KPK menduga terjadi kerugian negara hingga Rp 222 miliar dari pengadaan iklan fiktif yang dananya digunakan untuk kebutuhan non-budgeter.

Juru Bicara KPK, Budi Prasetyo, mengungkapkan materi pemeriksaan terhadap RK. Penyidik berupaya mencocokkan keterangan RK dengan bukti-bukti yang telah dikantongi.​

"Penyidik mendalami pengetahuan saudara RK terkait dengan anggaran-anggaran non-budgeter tersebut, termasuk penyidik mengonfirmasi terkait dengan aset-aset yang dimiliki oleh RK apakah terkait juga dengan anggaran non-budgeter," ucap Budi Prasetyo.​

"Sehingga setiap keterangan dari saksi termasuk saudara RK pada hari ini tentu nanti akan kita cocokkan. Apakah sesuai dengan fakta-fakta atau bukti-bukti lainnya, baik dari saksi lainnya maupun dari dokumen ataupun barang bukti elektronik yang sudah disita oleh penyidik KPK," imbuhnya.

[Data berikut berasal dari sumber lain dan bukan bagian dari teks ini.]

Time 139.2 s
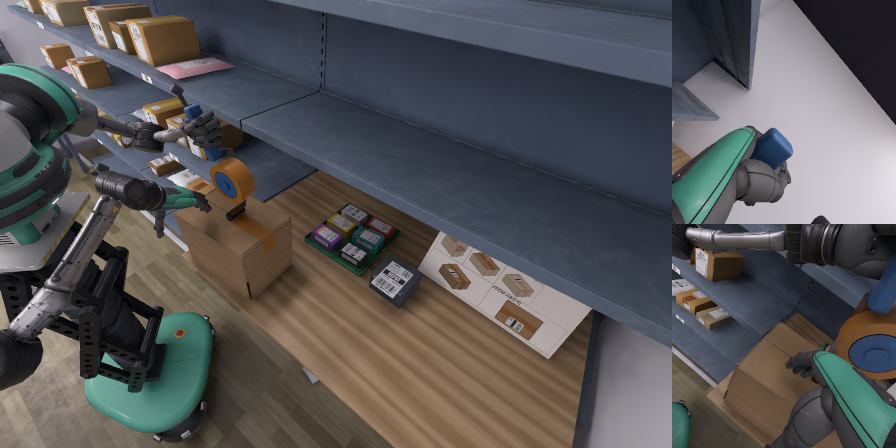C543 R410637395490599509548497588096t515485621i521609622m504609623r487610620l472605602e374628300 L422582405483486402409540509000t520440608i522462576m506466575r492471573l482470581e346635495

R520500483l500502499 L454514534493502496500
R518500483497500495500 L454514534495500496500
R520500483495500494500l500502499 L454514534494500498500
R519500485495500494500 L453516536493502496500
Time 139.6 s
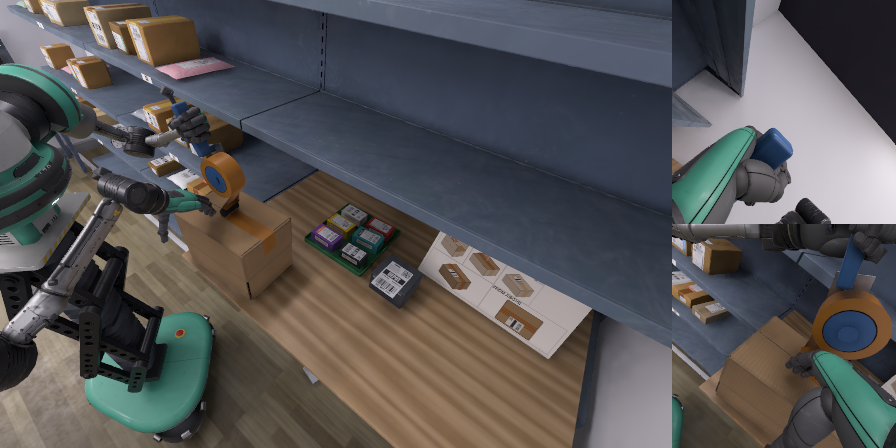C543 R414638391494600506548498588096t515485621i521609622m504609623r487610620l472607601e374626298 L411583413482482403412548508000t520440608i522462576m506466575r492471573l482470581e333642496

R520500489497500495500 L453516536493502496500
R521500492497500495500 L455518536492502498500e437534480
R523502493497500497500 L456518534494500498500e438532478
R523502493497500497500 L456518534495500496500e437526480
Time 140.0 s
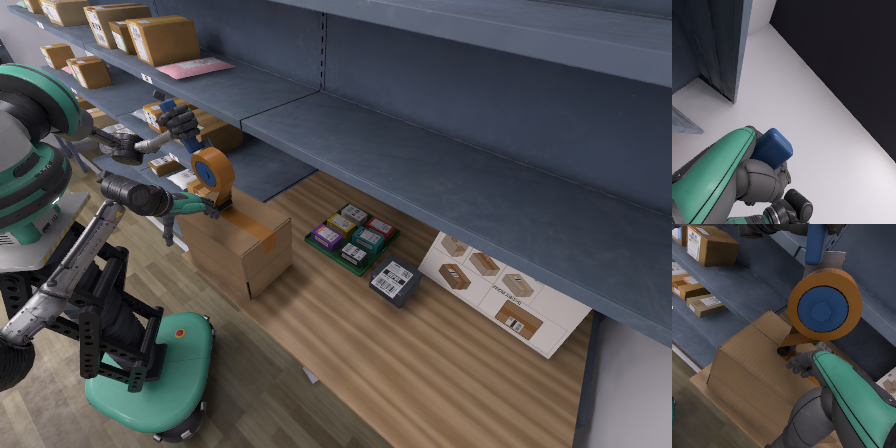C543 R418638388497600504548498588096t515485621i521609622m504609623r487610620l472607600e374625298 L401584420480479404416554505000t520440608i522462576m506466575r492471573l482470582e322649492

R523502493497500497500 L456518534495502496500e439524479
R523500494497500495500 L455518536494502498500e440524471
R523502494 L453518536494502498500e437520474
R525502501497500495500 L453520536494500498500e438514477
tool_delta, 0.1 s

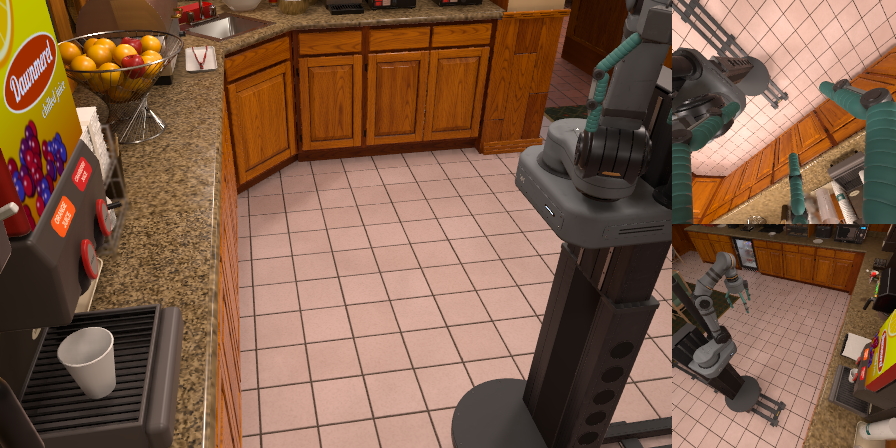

​Sementara itu, Ridwan Kamil usai diperiksa selama hampir enam jam membantah keras tuduhan keterlibatan atau penerimaan aliran dana haram tersebut. Ia mengaku tidak mengetahui adanya dana non-budgeter BJB.​

"Makanya kalau ditanya saya mengetahui, saya tidak tahu. Apalagi terlibat, menikmati hasilnya dan sebagainya. Mudah-mudahan klarifikasi saya ini bisa membuat spekulasi atau persepsi yang terbangun selama ini bisa lebih klir. Saya senang dengan undangan klarifikasi," kata Ridwan Kamil.​

Salah satu fokus KPK adalah menelusuri dugaan penggunaan dana non-budgeter untuk pembelian aset pribadi RK, termasuk mobil mewah.

Menurut temuan KPK, diduga ada perbuatan melawan hukum dalam pengadaan penempatan iklan ke sejumlah media massa yang mengakibatkan kerugian negara mencapai Rp 222 miliar. Dana ini diduga digunakan pihak BJB untuk memenuhi kebutuhan dana non-budgeter.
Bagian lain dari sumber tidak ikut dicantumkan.